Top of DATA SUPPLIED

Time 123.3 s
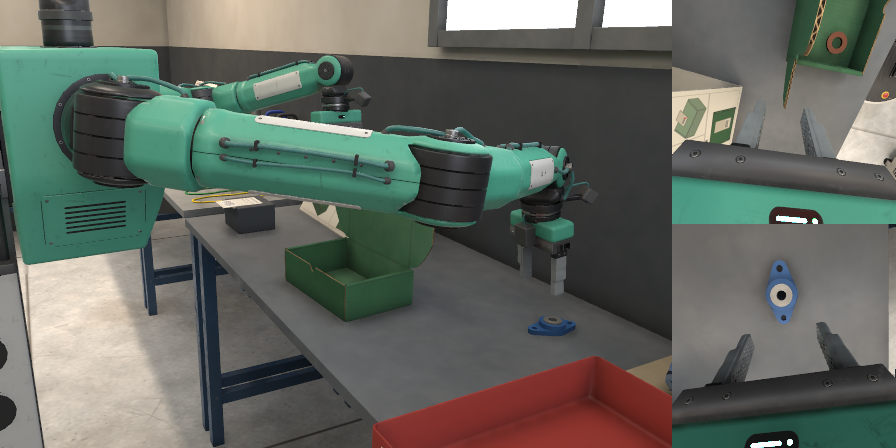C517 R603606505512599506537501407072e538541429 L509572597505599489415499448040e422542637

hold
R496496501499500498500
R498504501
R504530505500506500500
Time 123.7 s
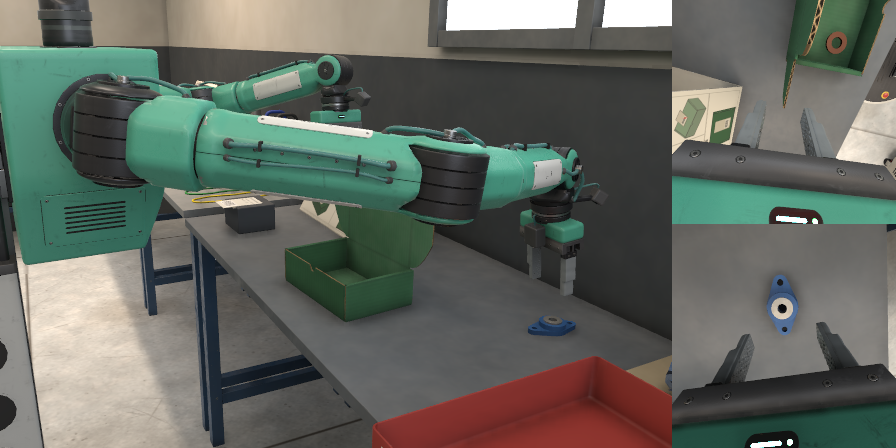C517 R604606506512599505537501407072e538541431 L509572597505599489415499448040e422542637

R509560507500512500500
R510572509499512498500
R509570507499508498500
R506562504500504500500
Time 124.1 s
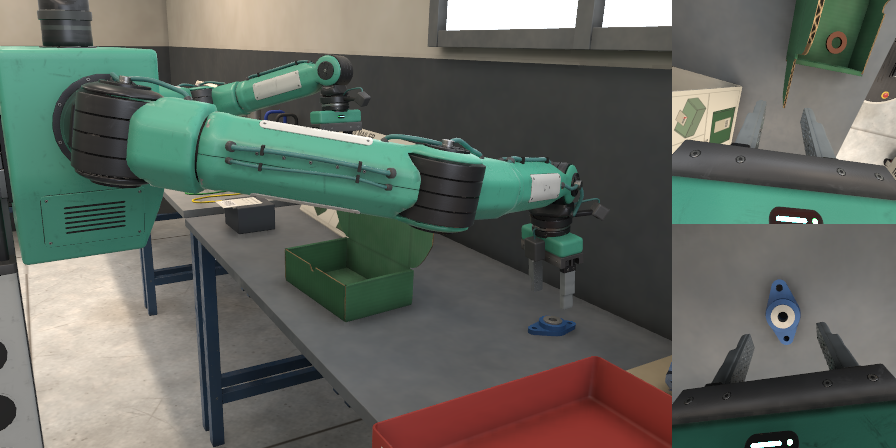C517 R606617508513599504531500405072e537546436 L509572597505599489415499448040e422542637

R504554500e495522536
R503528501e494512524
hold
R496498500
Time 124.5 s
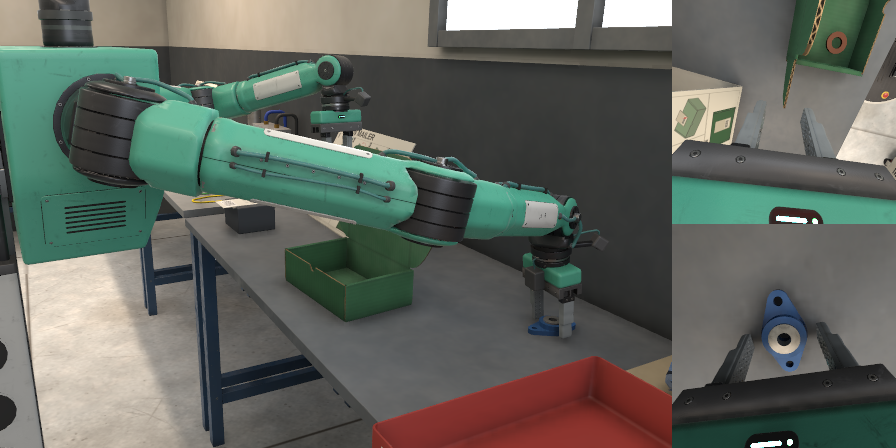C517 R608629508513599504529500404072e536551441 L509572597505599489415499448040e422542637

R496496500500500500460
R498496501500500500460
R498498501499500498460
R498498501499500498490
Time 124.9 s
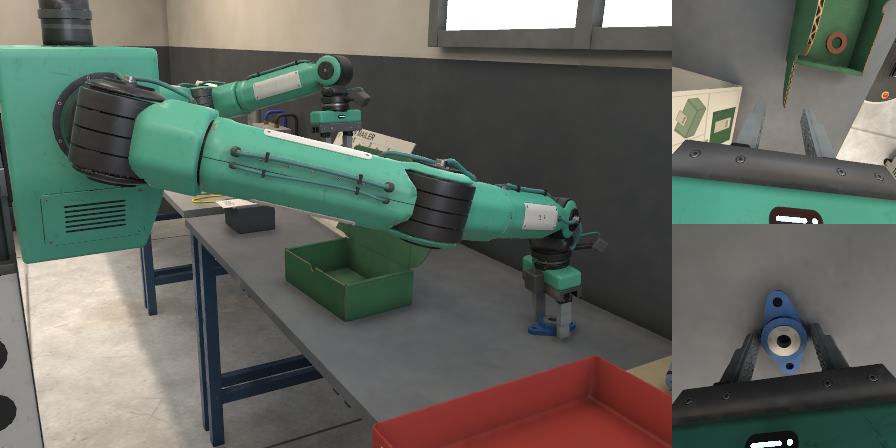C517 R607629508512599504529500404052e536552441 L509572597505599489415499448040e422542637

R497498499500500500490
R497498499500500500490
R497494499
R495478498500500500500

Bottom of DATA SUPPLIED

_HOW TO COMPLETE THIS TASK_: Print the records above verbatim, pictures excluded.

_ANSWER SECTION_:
Time 123.3 s
C517 R603606505512599506537501407072e538541429 L509572597505599489415499448040e422542637

hold
R496496501499500498500
R498504501
R504530505500506500500
Time 123.7 s
C517 R604606506512599505537501407072e538541431 L509572597505599489415499448040e422542637

R509560507500512500500
R510572509499512498500
R509570507499508498500
R506562504500504500500
Time 124.1 s
C517 R606617508513599504531500405072e537546436 L509572597505599489415499448040e422542637

R504554500e495522536
R503528501e494512524
hold
R496498500
Time 124.5 s
C517 R608629508513599504529500404072e536551441 L509572597505599489415499448040e422542637

R496496500500500500460
R498496501500500500460
R498498501499500498460
R498498501499500498490
Time 124.9 s
C517 R607629508512599504529500404052e536552441 L509572597505599489415499448040e422542637

R497498499500500500490
R497498499500500500490
R497494499
R495478498500500500500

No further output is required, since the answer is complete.